Un hommage national à Alfred Dreyfus : 120 ans après son innocence
Paris, le 12 juillet 2026 – Pour la première fois, la France rendra hommage à Alfred Dreyfus, un nom qui a profondément divisé le pays pendant plus d’un siècle. Ce dimanche, une cérémonie officielle se déroulera sur l’île de la Cité à Paris, présidée par le président Emmanuel Macron. Cette date marque le 120e anniversaire de l’innocence d’Alfred Dreyfus, officiant juif alsacien, condamné pour haute trahison sur la base de preuves falsifiées.
Emmanuel Macron a annoncé son intention de faire de cette journée un moment de commémoration symbolique, célébrant « la victoire de la justice et de la vérité contre la haine et l’antisémitisme ».
Contexte de l’affaire Dreyfus
L’affaire Dreyfus, qui a éclaté à la fin du XIXe siècle, a révélé les failles des institutions républicaines en France et a exacerbé les tensions sociales et politiques. La condamnation d’Alfred Dreyfus en 1894 a suscité une réaction massive, divisant le pays entre dreyfusards et antidreyfusards, et soulevant des questions sur l’antisémitisme et la justice.
Réactions et expertises
Perrine Simon-Nahum, directrice de recherche au CNRS, souligne l’importance de ce moment, déclarant que cette journée arrive « à point » alors que la République fait face à des tensions politiques croissantes. Philippe Collin, producteur du podcast « Face à l’Histoire », évoque aussi cette commémoration comme une « grande journée républicaine », rappelant que la République doit être pratiquée pour perdurer.

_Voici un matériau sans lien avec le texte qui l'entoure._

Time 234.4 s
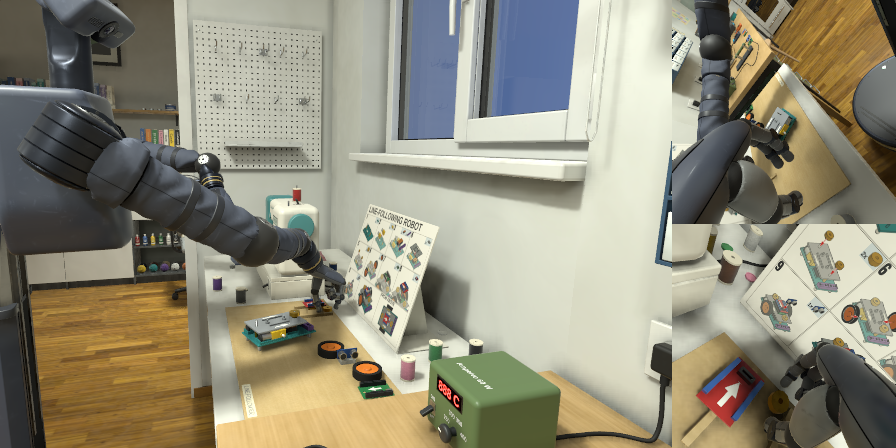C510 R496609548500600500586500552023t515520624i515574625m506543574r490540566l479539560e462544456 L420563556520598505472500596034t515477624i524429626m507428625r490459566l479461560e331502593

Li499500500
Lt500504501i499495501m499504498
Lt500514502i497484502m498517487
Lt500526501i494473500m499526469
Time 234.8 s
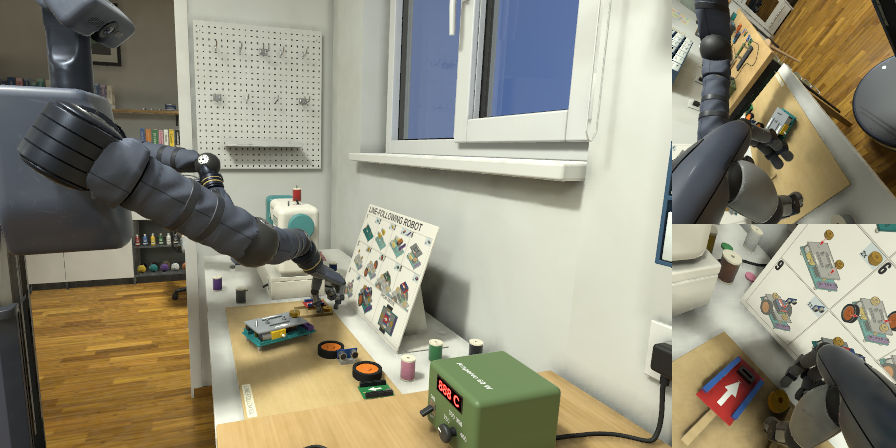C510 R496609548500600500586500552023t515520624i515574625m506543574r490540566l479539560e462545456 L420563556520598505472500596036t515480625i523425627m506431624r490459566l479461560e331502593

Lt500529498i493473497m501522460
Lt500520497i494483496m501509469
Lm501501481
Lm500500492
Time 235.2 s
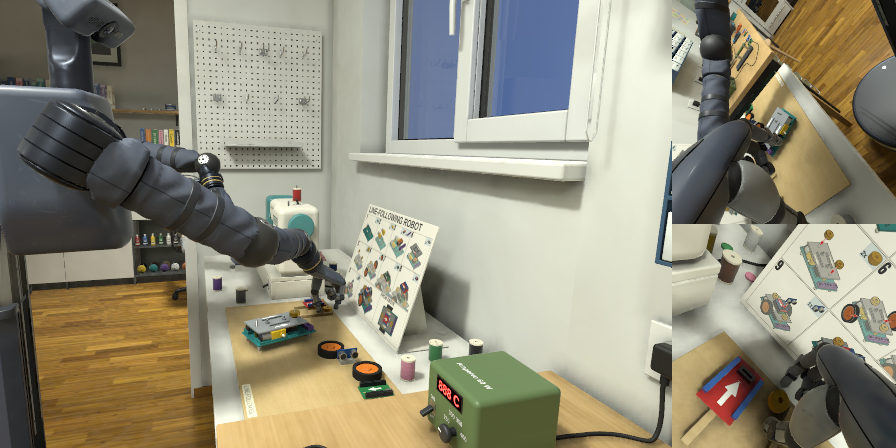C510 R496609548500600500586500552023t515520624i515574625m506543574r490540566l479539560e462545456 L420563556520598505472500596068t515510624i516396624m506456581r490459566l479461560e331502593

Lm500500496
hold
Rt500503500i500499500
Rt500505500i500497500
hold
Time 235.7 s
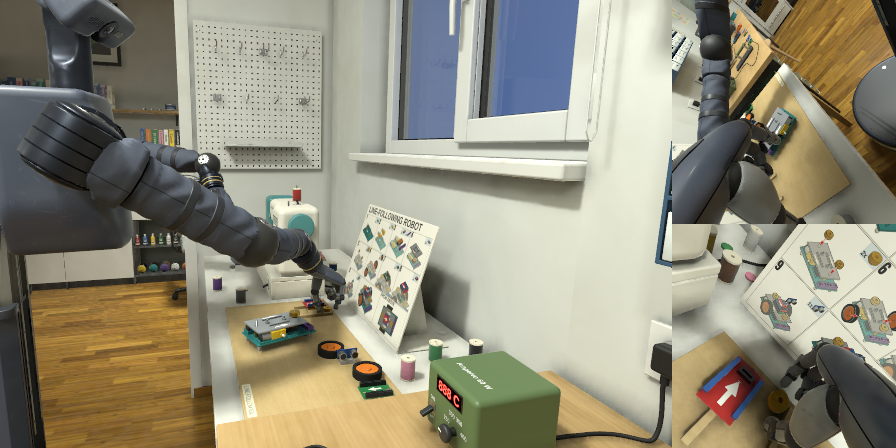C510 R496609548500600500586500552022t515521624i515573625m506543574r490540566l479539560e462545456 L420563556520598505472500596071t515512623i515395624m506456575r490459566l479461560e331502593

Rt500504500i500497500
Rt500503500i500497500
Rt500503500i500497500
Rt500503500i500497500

Une commémoration marquante
La cérémonie se déroulera à proximité de la Cour de cassation, devant une statue d’Alfred Dreyfus, représentant un homme au sabre brisé, symbole de son humiliation en 1895. Cette image a été choisie pour illustrer son innocence et son patriotisme, comme l’explique Simon-Nahum. Dreyfus n’est plus considéré comme une victime, mais comme un innocent ayant défendu les valeurs républicaines.
Bien que cette cérémonie ne conduise pas à une panthéonisation, elle est perçue comme un « jour de gloire » pour la France, selon Philippe Collin. Ce dernier rappelle que « un pays n’est jamais aussi grand que lorsqu’il reconnaît sa faute et la répare ».
Un outil contre l’antisémitisme
Cette journée pourrait également servir d’outil dans la lutte contre l’antisémitisme, même si certaines voix, comme celle de Simon-Nahum, restent prudentes. Elle souligne la nécessité de réformer les programmes scolaires pour inclure une représentation plus équilibrée de l’histoire des Juifs en France.
L’hommage à Alfred Dreyfus représente ainsi une étape significative dans la reconnaissance des erreurs du passé et un appel à la vigilance contre toutes formes de discrimination.